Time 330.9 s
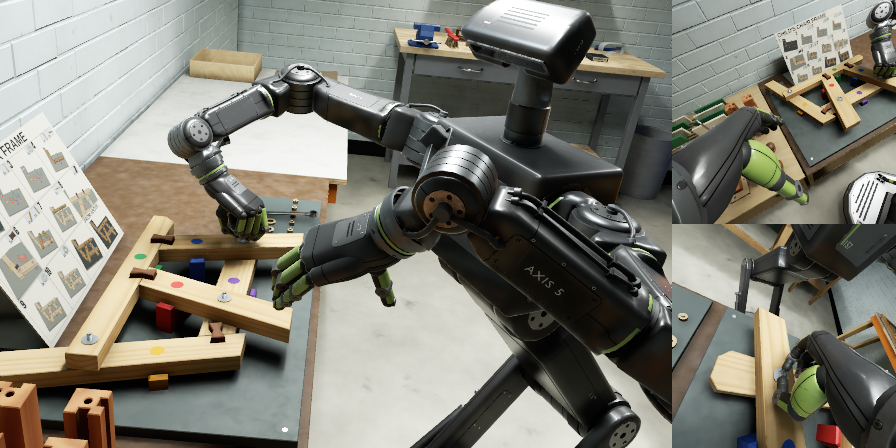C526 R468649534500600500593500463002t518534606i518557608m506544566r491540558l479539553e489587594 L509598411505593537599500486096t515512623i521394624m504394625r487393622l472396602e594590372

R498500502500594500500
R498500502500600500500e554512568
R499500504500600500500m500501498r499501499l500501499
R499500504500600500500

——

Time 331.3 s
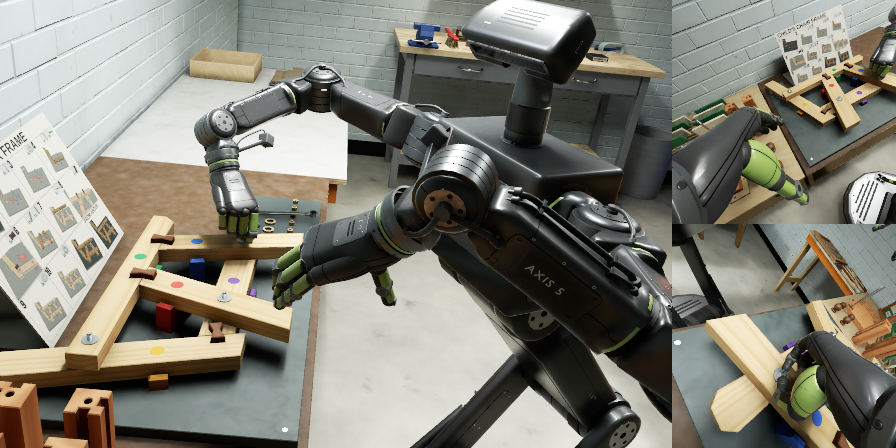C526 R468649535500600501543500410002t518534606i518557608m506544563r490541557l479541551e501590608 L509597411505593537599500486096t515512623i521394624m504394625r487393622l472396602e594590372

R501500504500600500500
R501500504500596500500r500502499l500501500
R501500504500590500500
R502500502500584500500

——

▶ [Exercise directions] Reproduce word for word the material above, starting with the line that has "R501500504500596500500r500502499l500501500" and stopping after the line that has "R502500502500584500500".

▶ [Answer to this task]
R501500504500596500500r500502499l500501500
R501500504500590500500
R502500502500584500500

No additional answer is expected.